Does the extended agreement with Iran make oil companies shiver?
- Written by Victor Lupu
The extended agreement reached on April 2 in Lausanne regarding Iran came as a surprise, as the deadline for an understanding had already been exceeded. A comprehensive nuclear agreement is to be reached by June 30 so that its implementation could start, as well as the inspections agreed upon for a 25 years period. Euphoria – this is how the agreement was welcomed both in Iran and in several western countries. But for some uncertainty lies ahead. The recent move might add more pressure on international oil prices as Iran could increase its crude exports. In a blink of an eye, the very next day after the Lausanne agreement, the Brent oil declined almost 4 percent, below USD 55/barrel.
The world market is flooded with oil offers, some 2 million bpd.
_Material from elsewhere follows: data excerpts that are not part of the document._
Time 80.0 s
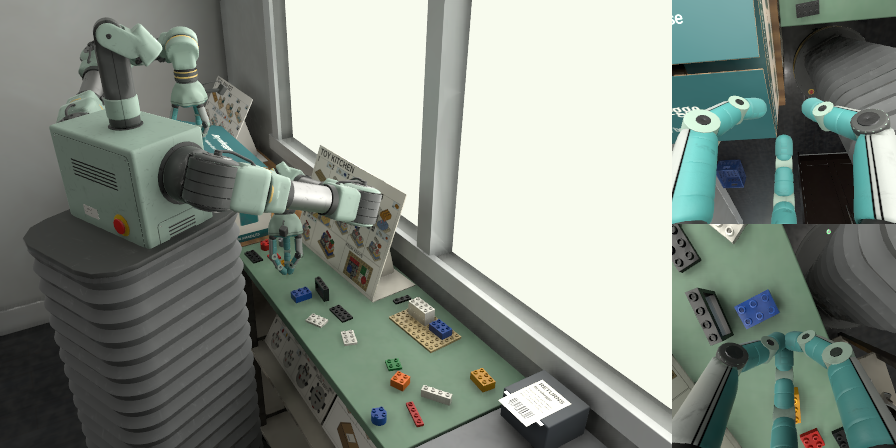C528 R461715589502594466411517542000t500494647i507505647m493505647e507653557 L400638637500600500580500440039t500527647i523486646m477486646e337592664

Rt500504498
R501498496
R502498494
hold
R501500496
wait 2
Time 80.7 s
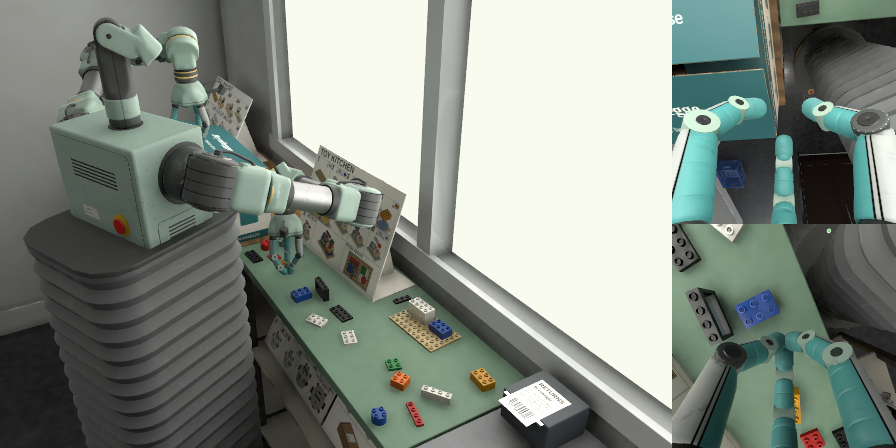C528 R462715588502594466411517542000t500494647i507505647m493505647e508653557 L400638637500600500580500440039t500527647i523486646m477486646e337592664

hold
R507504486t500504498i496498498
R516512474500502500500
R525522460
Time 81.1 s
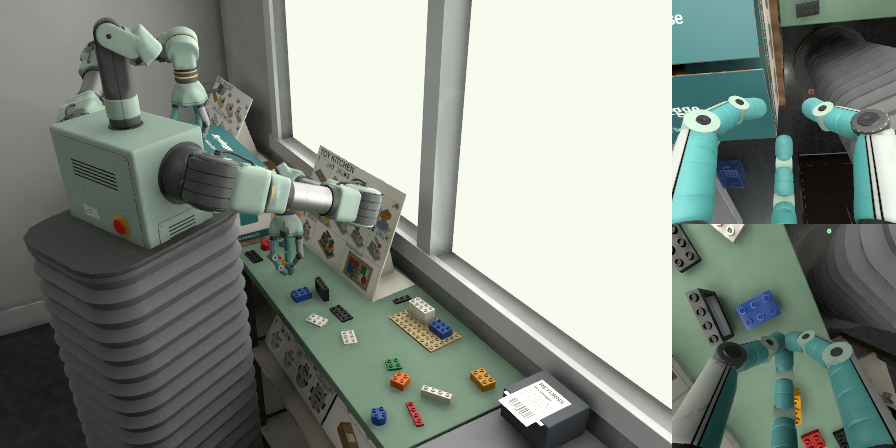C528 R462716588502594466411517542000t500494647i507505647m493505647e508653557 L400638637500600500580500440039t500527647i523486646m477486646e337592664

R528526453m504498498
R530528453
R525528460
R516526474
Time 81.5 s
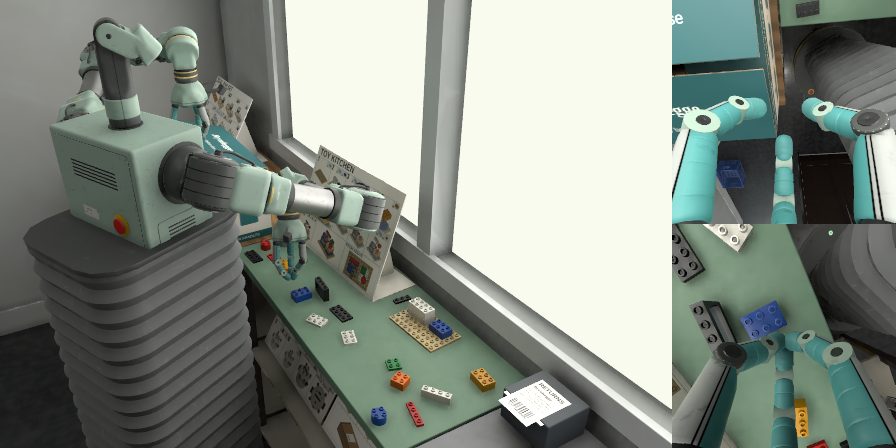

It is probable that Iran could put on the market some one million bpd and thus pressure might increase. Since 2012, when the EU sanctions were put in place, Iran’s exports have fallen by 1 million bpd from 2.5 million bpd (1% of the world market) and Tehran might want its place back, as its economy is dependent on oil exports. It is also thought that Iran has accumulated reserves of up to 30 million barrels and is waiting for the moment to get the crude on the market.
A market under high pressure and lowering prices may be to the liking of importing countries eyeing economy boost, but for certain it’s the oil companies that feel uncomfortable.
However, there’s good news as well. Sort of. According to international analysts, it may take some time until restrictions against Iran are lifted and its exports get enhanced. Some of them say Iran could not increase production by more than 0.5 million bpd by the end of 2016. Even before the western sanctions became active, its oil output was on the downturn (4 million bpd in 2007 and 3.5 million bpd in 2011). It seems oil companies from Europe, the Russian Federation and China are interested in returning to Iran, but the same analysts bet it could take some years of planning and continuous efforts to make things work. Currently the world market is ambiguous and volatile. On one hand oil supplies are increasing in the US, on the other hand uncertainty comes from conflicts like Libya and Iraq. Iran, as a regional power and a top four country in terms of proven reserves (after Saudi Arabia, Venezuela and Canada) is expected to reach out for more exports and influence. Its largest buyers are Asian countries with high rates of growth like China, Japan, India, South Korea and Turkey. If higher oil production is reached, it may not be long until it challenges the leadership of Saudi Arabia (its regional foe) in OPEC, along with Venezuela and Iraq, some analysts say.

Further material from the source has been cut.